The phone couldn't actually be used as a hotspot itself, but it would get one PC on the internet and the PC could do the rest.

And that was everywhere you could get a simple cell signal, before data plans existed and for years while less-smart phones dependent on data plans were still waiting for the data roll-out nationwide to reach their neck of the woods.


What people want is a low cost third party shop to replace batteries


People have had that for years (including a sub-$100 device to copy the TrueTone ID for the screen and battery info for the battery).

Every small mall I can think of had a kiosk that would do it in an hour while you shopped. (Eastern MA, US.)

I’m just a consumer and have replaced 3 iPhone batteries myself and am doing a 4th later today.


Maybe you could create one, by failing to return the repair kit and forfeiting your $1200 deposit?


People can just buy a Fairphone if they want one with a detachable battery. It is however bulkier, heavier and not waterproof.


I guess it's only bulkier because it's made up of several user-replaceable components.

The Fairphone 2 is a lot smaller and lighter than the FP3, though. My boss has a FP2 and my FP3 is really quite a monster compared to his.

Regarding buying one: Only us Europeans can actually do that since it's not available anywhere else.


No they can't just buy a fair phone. I want one and they are not allowed in my country.


Swappable with the aid of a screwdriver != detachable


My fairphone battery is removable with no screwdrivers whatsoever.


Of course, I was obviously unclear. My point was it is also possible to design a phone which is waterproof, thin etc and also has a battery which is replaceable with a screwdriver. There is a wide margin between "field swappable battery" (which I do actually like, but accept it comes with some compromise) and glued shut like iPhones are. My (unpopular) comment was merely an attempt to point out the false dichotomy; you don't need to buy a FairPhone just to avoid this practice - my Unihertz Titan, an obscure Chinese phone with IP67 waterproofing, has four magnificently large philips-head screws up the edges.


>You know people were swapping batteries long before this was available, right?

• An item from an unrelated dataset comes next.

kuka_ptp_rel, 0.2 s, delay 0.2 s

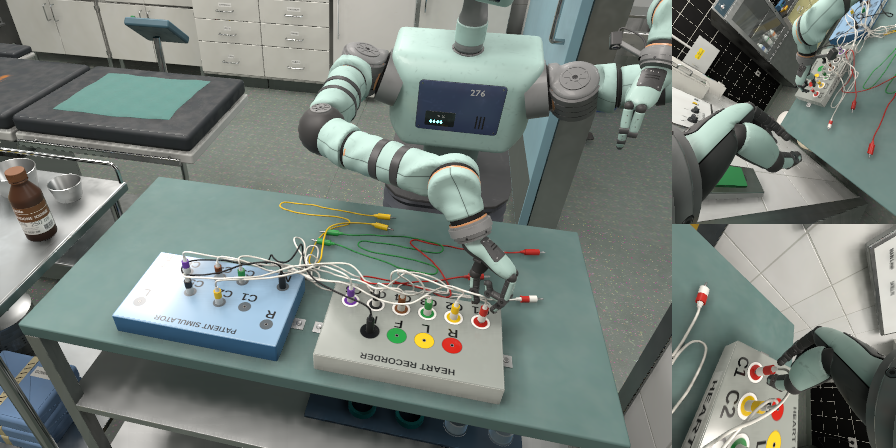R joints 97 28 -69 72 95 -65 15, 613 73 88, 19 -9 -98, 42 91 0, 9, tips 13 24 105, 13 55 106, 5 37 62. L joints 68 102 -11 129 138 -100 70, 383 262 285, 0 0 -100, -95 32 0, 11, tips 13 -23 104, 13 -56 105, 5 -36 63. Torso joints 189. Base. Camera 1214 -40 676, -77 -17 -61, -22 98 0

Ah, yes. That's the way it's always been done, let's not rock the boat, shall we?

>And that you don’t have to rent the official factory tools?

Wouldn't it be nice if the official mfg'er was a bit more helpful for some subsets of it's customers, though?

>Apple did a great thing by providing this option at a loss to themselves.

Praise Apple, how generous of them! Their profits have really been struggling and they didn't have to take this loss, but they did. Stellar folk.